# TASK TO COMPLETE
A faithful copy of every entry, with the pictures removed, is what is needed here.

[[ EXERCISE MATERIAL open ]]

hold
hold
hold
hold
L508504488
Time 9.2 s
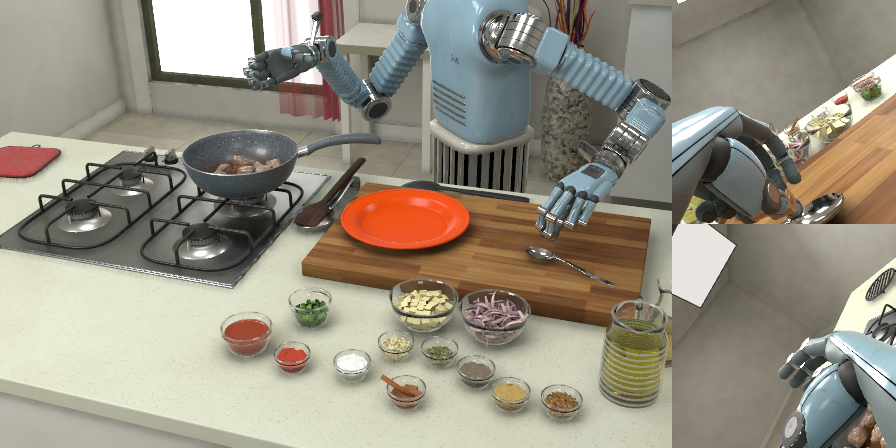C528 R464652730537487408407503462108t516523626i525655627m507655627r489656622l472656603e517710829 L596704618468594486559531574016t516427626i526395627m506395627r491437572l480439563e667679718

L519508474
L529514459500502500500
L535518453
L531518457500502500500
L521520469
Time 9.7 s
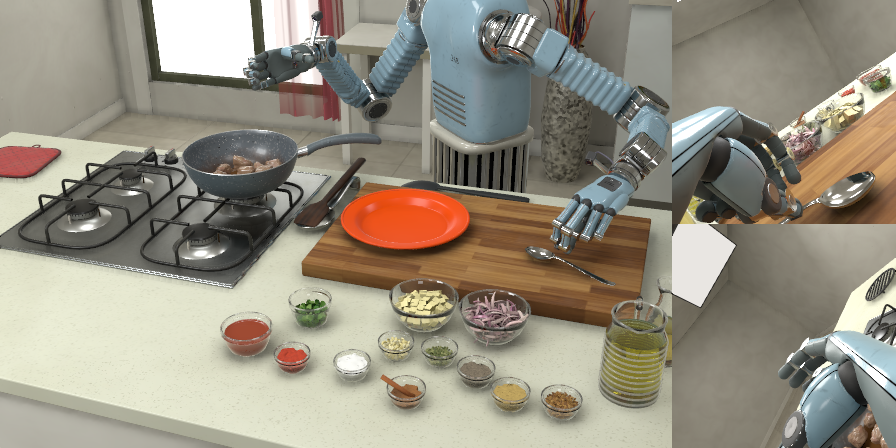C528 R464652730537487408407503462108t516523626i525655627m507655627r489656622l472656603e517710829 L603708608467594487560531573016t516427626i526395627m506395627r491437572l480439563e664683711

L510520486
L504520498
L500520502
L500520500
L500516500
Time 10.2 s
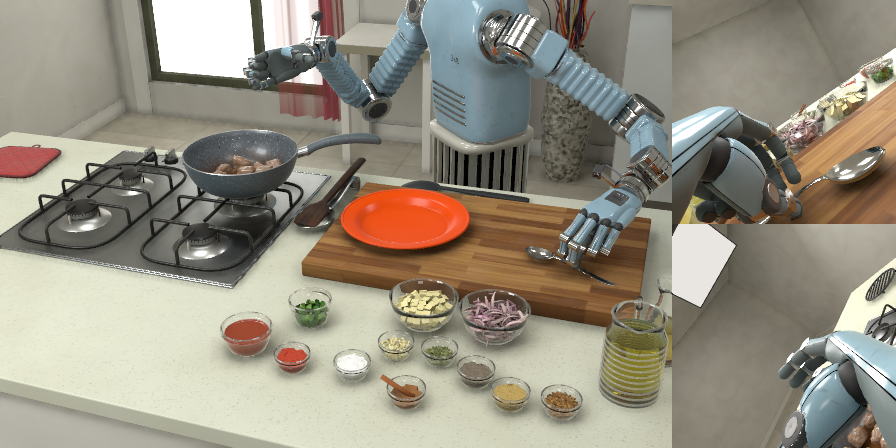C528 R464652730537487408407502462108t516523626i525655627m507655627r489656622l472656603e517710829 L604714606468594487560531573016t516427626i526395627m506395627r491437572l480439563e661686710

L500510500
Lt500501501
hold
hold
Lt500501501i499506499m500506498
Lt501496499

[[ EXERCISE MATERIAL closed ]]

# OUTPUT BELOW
hold
hold
hold
hold
L508504488
Time 9.2 s
C528 R464652730537487408407503462108t516523626i525655627m507655627r489656622l472656603e517710829 L596704618468594486559531574016t516427626i526395627m506395627r491437572l480439563e667679718

L519508474
L529514459500502500500
L535518453
L531518457500502500500
L521520469
Time 9.7 s
C528 R464652730537487408407503462108t516523626i525655627m507655627r489656622l472656603e517710829 L603708608467594487560531573016t516427626i526395627m506395627r491437572l480439563e664683711

L510520486
L504520498
L500520502
L500520500
L500516500
Time 10.2 s
C528 R464652730537487408407502462108t516523626i525655627m507655627r489656622l472656603e517710829 L604714606468594487560531573016t516427626i526395627m506395627r491437572l480439563e661686710

L500510500
Lt500501501
hold
hold
Lt500501501i499506499m500506498
Lt501496499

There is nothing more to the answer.